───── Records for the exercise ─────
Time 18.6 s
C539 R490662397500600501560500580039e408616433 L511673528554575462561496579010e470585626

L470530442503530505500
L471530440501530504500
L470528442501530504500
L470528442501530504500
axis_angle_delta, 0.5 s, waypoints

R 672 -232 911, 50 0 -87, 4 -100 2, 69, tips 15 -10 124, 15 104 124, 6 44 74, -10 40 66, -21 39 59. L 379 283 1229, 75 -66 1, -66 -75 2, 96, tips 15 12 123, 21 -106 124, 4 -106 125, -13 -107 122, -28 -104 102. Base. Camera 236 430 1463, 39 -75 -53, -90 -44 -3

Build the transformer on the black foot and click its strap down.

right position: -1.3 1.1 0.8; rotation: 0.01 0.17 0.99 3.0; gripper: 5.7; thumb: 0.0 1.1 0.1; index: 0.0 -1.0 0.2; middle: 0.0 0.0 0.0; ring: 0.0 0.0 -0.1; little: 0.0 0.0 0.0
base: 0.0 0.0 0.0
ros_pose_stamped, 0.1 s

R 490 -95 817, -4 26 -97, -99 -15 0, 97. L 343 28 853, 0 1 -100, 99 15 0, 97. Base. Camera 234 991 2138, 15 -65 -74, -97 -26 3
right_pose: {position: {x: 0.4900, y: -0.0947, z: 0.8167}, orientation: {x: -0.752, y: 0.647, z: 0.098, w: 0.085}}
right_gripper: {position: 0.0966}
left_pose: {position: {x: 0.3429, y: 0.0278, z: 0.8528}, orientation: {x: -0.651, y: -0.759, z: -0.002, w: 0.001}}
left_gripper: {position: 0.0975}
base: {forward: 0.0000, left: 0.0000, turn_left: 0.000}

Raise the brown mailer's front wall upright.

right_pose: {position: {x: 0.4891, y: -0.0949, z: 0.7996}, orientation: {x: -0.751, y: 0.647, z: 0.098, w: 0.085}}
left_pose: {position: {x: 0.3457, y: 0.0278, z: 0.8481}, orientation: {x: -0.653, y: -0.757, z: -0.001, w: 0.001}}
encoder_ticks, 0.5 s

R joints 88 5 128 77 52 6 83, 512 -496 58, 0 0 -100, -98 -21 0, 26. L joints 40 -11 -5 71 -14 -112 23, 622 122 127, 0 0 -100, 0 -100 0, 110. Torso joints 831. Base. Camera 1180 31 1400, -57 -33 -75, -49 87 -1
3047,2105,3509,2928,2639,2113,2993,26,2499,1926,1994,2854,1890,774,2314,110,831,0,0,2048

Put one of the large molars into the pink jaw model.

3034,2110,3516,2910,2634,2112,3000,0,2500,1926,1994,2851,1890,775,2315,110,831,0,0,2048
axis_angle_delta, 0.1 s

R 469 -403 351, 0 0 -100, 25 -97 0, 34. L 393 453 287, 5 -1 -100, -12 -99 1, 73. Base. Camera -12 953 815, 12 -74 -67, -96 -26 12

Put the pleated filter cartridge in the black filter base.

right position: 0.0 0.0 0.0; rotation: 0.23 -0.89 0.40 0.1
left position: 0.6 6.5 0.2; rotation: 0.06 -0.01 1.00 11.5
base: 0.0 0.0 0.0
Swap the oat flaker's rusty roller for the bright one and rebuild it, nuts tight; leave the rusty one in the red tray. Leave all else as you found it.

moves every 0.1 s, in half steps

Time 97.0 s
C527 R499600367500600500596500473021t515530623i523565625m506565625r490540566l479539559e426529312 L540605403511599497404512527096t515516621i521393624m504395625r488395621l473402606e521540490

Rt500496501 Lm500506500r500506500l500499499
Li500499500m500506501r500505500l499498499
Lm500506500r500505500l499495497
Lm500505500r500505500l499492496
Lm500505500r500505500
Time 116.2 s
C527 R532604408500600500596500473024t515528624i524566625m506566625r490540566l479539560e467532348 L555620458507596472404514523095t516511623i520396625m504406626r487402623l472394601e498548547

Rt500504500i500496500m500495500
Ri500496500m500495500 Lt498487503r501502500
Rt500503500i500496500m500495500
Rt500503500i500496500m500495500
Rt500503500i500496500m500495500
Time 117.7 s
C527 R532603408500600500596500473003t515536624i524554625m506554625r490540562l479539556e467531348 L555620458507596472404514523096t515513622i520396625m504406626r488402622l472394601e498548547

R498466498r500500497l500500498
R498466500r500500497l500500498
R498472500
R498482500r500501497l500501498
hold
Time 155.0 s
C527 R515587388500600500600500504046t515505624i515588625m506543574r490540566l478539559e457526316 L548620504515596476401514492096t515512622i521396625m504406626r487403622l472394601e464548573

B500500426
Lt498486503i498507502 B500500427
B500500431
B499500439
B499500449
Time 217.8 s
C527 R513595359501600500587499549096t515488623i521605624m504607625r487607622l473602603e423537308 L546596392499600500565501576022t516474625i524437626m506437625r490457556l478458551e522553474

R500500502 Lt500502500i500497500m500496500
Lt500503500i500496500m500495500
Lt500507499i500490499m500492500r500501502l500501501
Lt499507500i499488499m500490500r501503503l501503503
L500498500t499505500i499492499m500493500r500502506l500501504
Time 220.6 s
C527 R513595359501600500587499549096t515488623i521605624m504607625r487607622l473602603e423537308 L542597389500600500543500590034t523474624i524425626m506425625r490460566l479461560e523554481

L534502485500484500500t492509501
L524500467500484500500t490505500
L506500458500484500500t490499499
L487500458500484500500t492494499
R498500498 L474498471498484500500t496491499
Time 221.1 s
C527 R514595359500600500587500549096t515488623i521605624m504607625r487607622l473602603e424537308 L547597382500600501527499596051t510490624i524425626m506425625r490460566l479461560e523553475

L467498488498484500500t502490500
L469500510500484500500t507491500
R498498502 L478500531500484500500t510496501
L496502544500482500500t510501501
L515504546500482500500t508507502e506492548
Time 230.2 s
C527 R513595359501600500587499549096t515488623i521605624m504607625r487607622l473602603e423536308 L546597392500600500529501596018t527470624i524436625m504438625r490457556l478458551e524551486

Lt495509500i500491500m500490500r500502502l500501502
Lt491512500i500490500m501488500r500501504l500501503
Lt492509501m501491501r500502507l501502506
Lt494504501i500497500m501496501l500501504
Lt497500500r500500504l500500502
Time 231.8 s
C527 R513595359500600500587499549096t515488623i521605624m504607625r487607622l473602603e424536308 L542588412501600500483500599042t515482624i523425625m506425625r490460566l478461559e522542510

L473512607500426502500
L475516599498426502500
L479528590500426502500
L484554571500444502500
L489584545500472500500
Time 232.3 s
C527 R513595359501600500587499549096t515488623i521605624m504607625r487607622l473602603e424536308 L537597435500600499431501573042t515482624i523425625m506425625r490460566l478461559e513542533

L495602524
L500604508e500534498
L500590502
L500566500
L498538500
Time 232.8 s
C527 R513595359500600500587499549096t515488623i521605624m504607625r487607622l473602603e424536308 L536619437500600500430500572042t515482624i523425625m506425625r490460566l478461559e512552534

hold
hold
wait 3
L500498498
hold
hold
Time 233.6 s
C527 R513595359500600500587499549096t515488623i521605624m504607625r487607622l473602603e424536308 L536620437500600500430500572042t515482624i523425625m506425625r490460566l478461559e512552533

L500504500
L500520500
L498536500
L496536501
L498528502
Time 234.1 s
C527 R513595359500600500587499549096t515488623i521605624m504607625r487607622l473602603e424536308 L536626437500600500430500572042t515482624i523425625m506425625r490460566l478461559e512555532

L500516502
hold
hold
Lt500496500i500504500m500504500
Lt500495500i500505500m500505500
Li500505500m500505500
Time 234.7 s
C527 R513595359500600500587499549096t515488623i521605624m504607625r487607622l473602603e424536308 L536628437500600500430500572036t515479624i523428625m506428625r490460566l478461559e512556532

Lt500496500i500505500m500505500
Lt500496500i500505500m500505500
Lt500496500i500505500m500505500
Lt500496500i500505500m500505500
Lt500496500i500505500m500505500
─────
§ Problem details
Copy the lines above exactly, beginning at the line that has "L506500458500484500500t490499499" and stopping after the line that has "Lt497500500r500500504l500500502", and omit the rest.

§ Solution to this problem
L506500458500484500500t490499499
L487500458500484500500t492494499
R498500498 L474498471498484500500t496491499
Time 221.1 s
C527 R514595359500600500587500549096t515488623i521605624m504607625r487607622l473602603e424537308 L547597382500600501527499596051t510490624i524425626m506425625r490460566l479461560e523553475

L467498488498484500500t502490500
L469500510500484500500t507491500
R498498502 L478500531500484500500t510496501
L496502544500482500500t510501501
L515504546500482500500t508507502e506492548
Time 230.2 s
C527 R513595359501600500587499549096t515488623i521605624m504607625r487607622l473602603e423536308 L546597392500600500529501596018t527470624i524436625m504438625r490457556l478458551e524551486

Lt495509500i500491500m500490500r500502502l500501502
Lt491512500i500490500m501488500r500501504l500501503
Lt492509501m501491501r500502507l501502506
Lt494504501i500497500m501496501l500501504
Lt497500500r500500504l500500502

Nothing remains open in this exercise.